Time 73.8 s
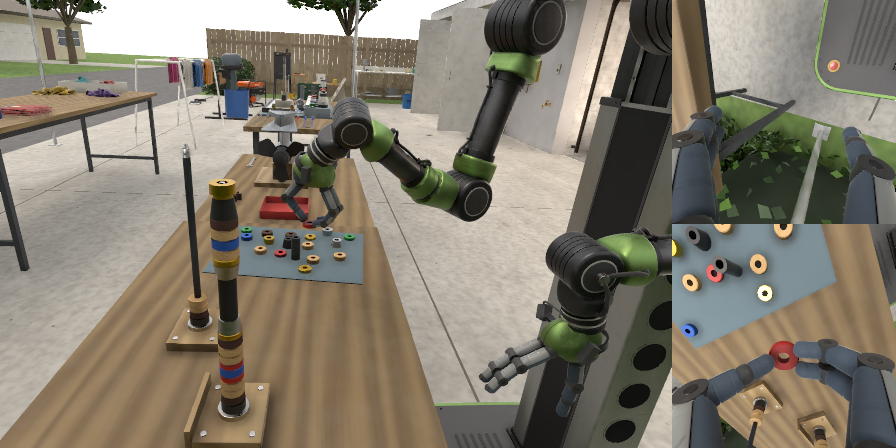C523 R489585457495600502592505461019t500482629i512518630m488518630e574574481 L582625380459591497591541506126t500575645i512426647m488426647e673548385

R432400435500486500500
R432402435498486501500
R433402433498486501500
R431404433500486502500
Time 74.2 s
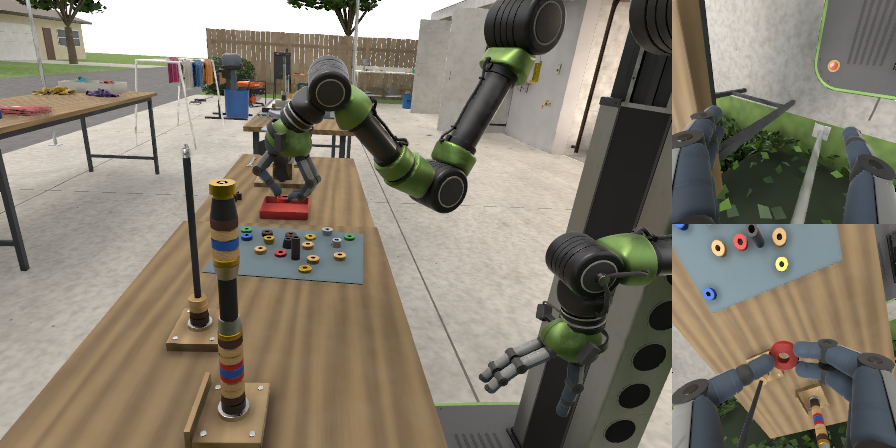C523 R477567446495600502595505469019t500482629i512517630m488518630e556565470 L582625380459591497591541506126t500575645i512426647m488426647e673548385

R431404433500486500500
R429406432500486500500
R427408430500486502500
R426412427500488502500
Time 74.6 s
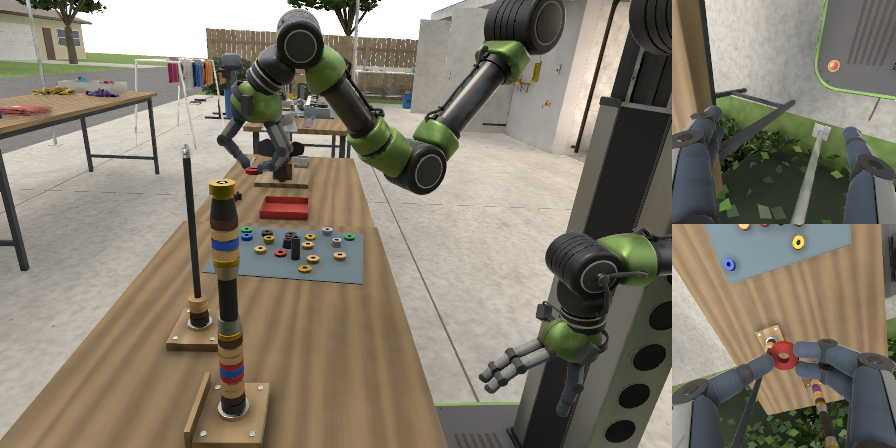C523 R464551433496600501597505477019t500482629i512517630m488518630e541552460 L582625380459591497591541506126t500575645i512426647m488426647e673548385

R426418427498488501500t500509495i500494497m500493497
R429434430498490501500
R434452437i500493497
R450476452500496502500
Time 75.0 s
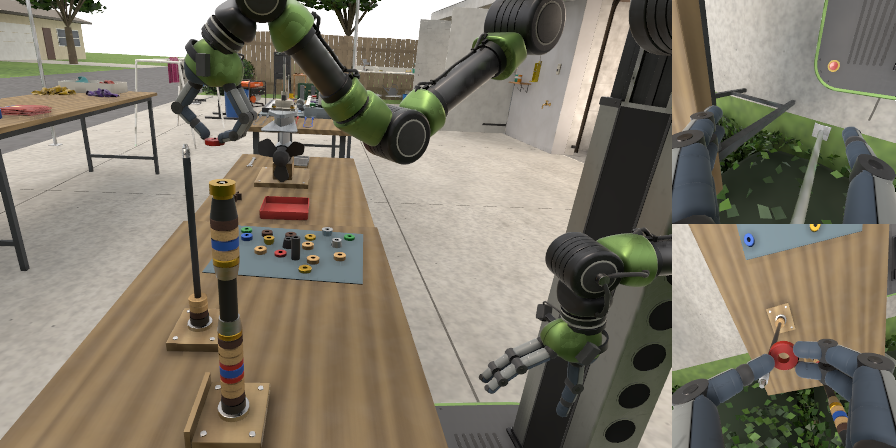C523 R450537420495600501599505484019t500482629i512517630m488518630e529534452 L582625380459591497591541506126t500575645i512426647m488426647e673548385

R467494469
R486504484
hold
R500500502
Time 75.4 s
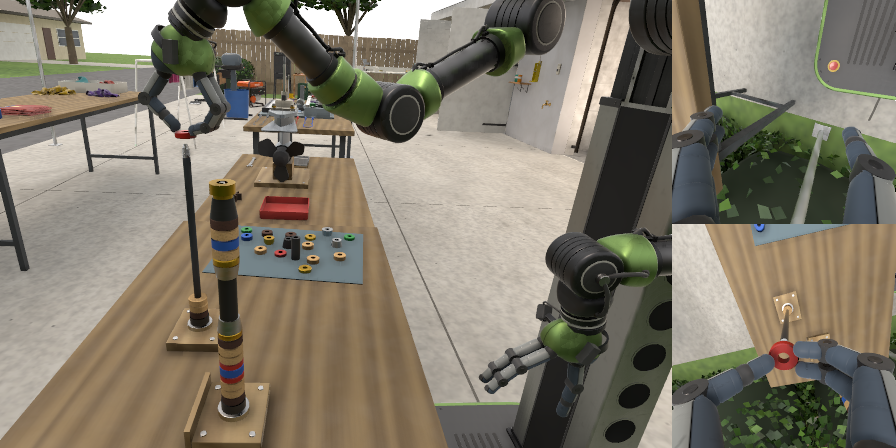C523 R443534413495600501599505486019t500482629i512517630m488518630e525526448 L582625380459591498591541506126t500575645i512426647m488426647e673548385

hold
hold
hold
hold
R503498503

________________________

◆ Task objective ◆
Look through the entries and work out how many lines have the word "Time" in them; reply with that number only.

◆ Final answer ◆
5